Although many attack types in Predictive AI are also observed in Generative AI (such as data poisoning, model poisoning, and model extraction), recent research has also found adversarial machine learning attacks that are specific to Generative AI systems, according to the NIST report. The three categories of such attacks include supply chain attacks, direct prompting attacks, and indirect prompt injection attacks, as described below.
- Supply Chain Attacks. Many vulnerabilities of the traditional software supply chain, such as reliance on third party dependencies, also plaque Generative AI systems. In addition, there are new specific dependencies including data collection and scoring and integration of third party-developed AI models and plugins.
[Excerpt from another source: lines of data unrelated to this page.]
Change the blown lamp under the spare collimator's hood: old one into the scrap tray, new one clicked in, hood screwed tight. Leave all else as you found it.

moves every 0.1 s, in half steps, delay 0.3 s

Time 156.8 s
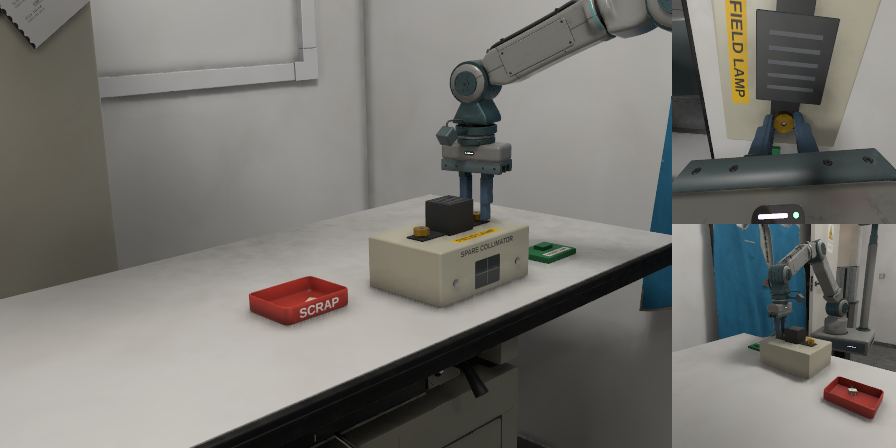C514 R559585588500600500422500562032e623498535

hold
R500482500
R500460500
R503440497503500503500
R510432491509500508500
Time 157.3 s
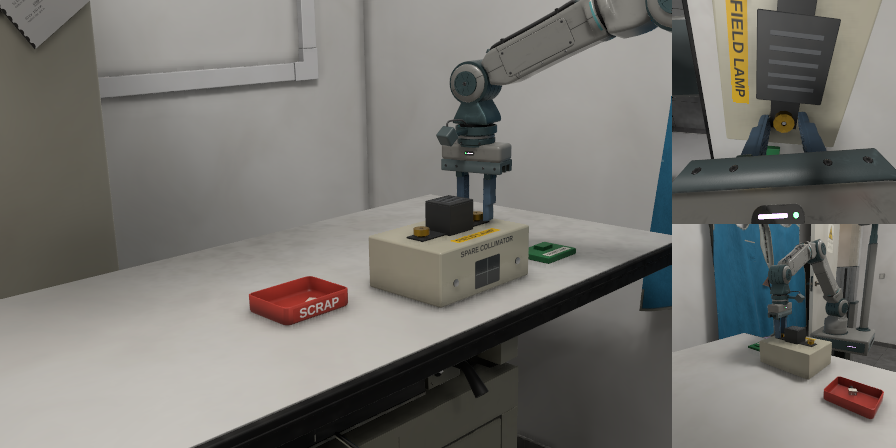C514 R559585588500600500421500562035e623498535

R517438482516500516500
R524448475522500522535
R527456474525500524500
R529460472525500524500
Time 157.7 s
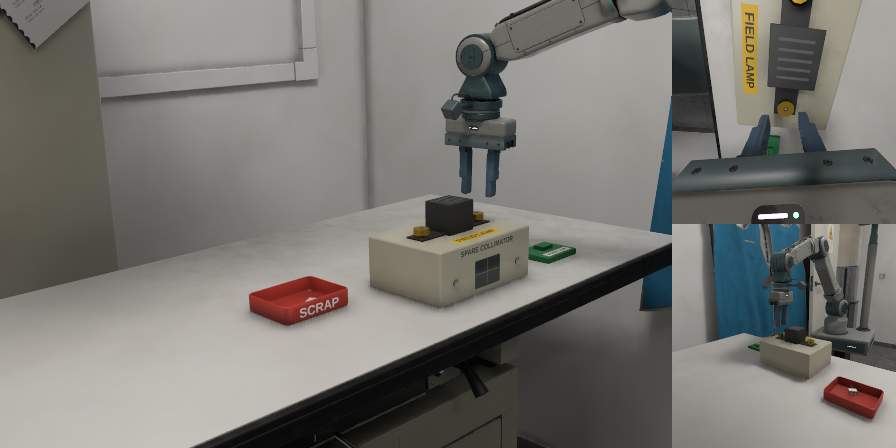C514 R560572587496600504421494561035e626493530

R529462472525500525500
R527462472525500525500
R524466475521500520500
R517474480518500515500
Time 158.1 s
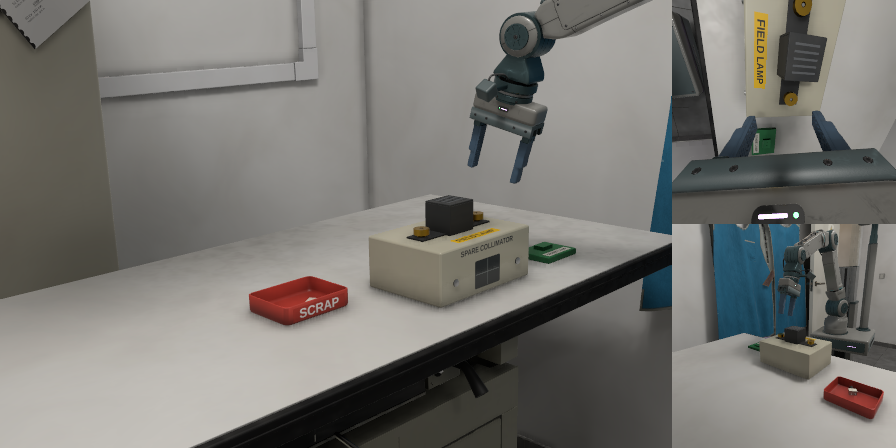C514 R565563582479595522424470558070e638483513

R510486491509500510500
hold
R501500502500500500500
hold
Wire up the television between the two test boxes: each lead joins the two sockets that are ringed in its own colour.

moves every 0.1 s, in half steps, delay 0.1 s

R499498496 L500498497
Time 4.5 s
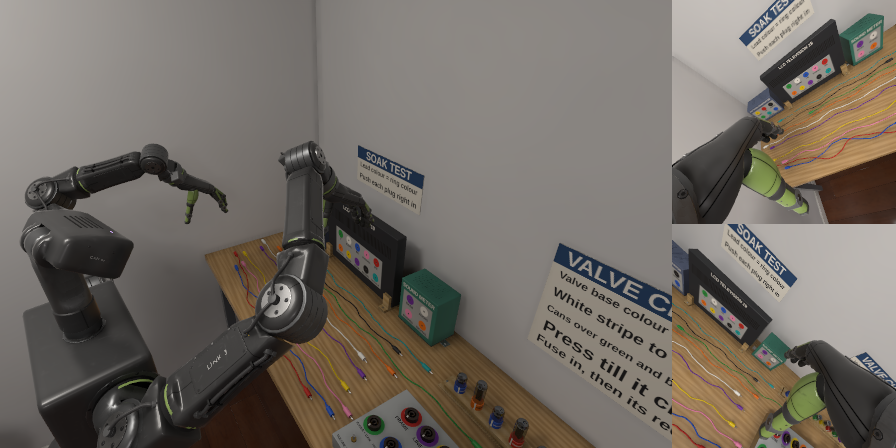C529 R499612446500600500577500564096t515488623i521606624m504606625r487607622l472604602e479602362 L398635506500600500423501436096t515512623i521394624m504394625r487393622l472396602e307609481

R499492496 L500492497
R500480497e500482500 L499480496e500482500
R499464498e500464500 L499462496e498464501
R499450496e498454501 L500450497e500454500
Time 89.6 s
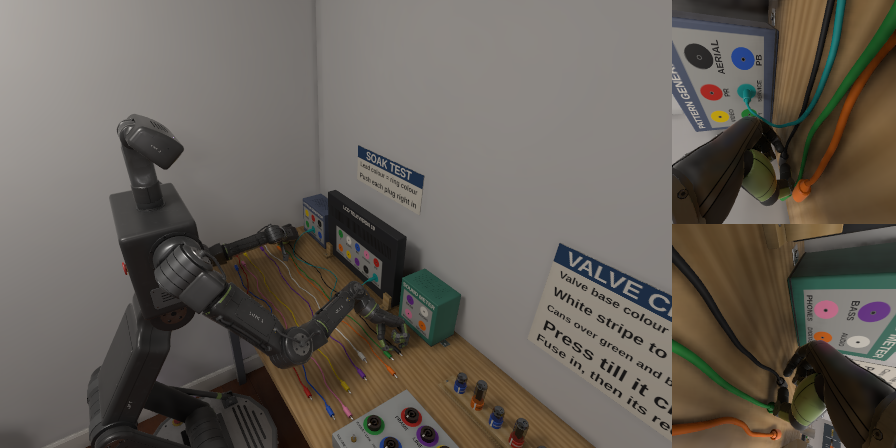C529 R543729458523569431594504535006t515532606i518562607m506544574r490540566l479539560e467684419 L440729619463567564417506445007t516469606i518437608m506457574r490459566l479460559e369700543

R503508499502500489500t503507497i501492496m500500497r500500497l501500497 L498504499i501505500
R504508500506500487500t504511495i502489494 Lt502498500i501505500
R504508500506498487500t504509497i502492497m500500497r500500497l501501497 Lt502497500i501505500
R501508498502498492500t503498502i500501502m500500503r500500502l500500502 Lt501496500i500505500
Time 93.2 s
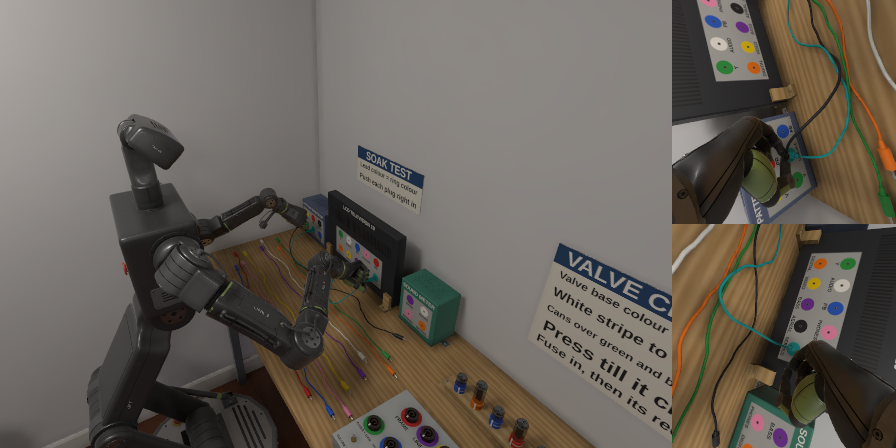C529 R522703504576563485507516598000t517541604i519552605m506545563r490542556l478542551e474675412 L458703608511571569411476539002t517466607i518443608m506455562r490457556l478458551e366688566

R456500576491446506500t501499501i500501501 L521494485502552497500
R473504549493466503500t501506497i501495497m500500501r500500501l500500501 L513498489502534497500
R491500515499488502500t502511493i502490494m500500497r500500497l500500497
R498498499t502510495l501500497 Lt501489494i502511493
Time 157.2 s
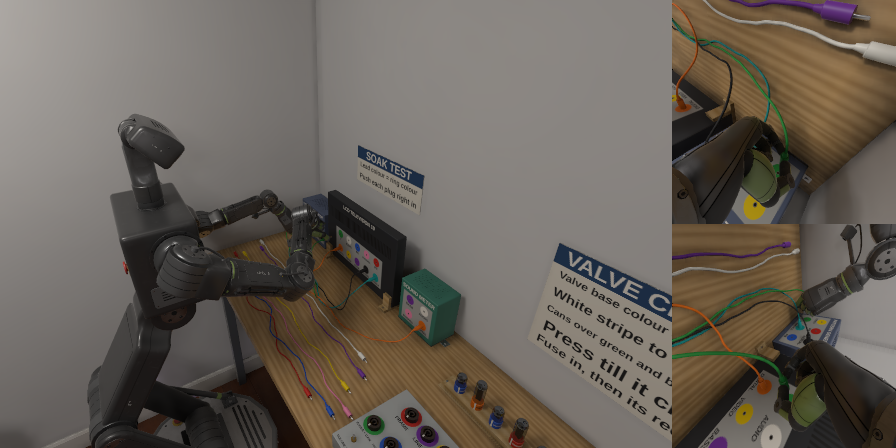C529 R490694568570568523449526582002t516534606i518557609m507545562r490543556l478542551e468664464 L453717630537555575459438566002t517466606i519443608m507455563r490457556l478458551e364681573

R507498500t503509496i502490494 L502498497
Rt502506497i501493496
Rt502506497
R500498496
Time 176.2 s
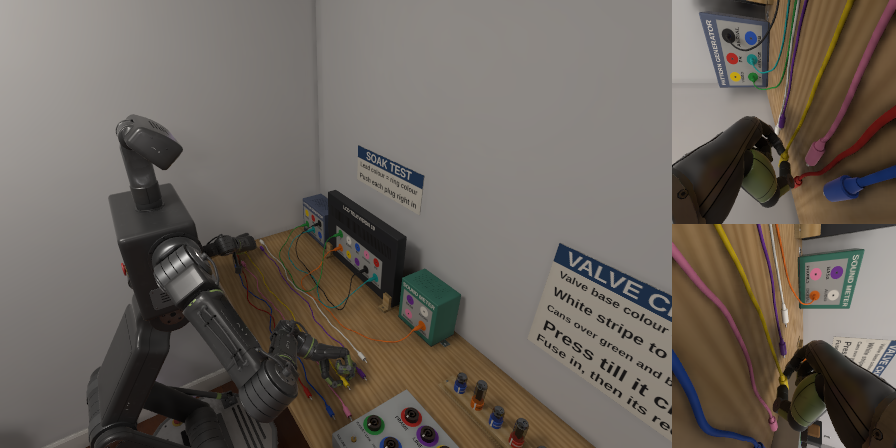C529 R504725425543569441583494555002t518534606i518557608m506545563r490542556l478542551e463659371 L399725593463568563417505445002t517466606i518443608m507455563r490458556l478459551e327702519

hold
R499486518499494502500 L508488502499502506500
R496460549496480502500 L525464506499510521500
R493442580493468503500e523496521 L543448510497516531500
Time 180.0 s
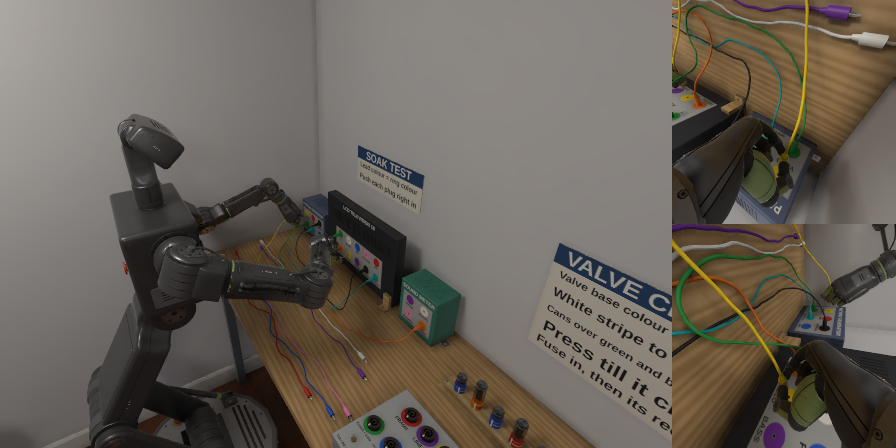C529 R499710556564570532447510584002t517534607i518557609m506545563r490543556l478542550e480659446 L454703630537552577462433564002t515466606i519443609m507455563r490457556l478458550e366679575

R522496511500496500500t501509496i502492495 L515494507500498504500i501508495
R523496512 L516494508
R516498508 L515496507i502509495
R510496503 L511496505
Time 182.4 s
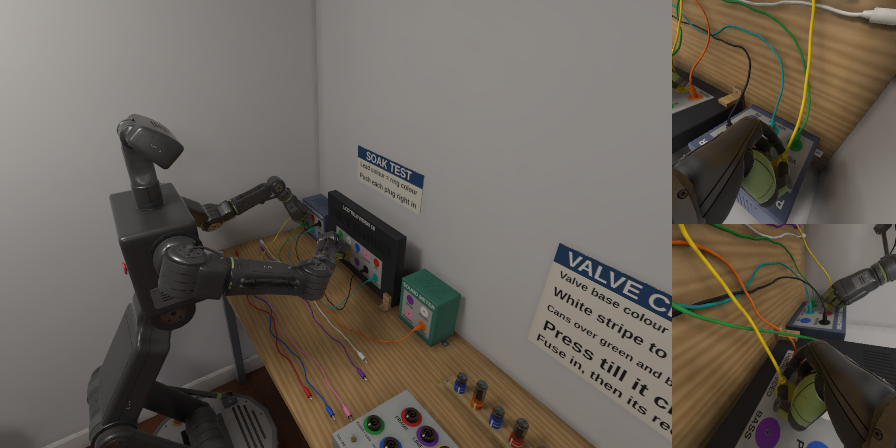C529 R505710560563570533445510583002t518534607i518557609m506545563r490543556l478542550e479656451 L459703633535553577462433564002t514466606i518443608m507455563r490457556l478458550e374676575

- Direct Prompting Attacks. These occur when the primary user of the system is the attacker, who interacts with the machine learning model through query access. A wide range of techniques can be used to launch these attacks, depending on the attacker’s objectives. Typical objectives involve enabling misuse, invading system or user privacy, or violating system integrity.
- Indirect Prompt Injection Attacks. These are enabled by resource control that allows an attacker to remotely inject system prompts without directly interacting with the application. Unlike direct prompting attacks, indirect prompt injection attacks are conducted by a third party rather than by the model’s primary user.
The NIST report offers 127 pages of insights into adversarial attacks and adversarial machine learning.
Summary
Adversarial machine learning is a rapidly emerging discipline driven by the objective of understanding how hackers can manipulate data to cause incorrect or undesired outcomes in machine learning applications. By exploring how attackers can exploit weaknesses in machine learning models, the emerging field of adversarial machine learning can help lead to solutions to address those weaknesses and other vulnerabilities being discovered.
Introducing more robust security into all stages of the machine learning life cycle is becoming increasingly important, and will enable those responsible for the design, development, implementation, and management of artificial intelligence and machine learning systems to continue to advance applications and identify new uses for these promising technologies.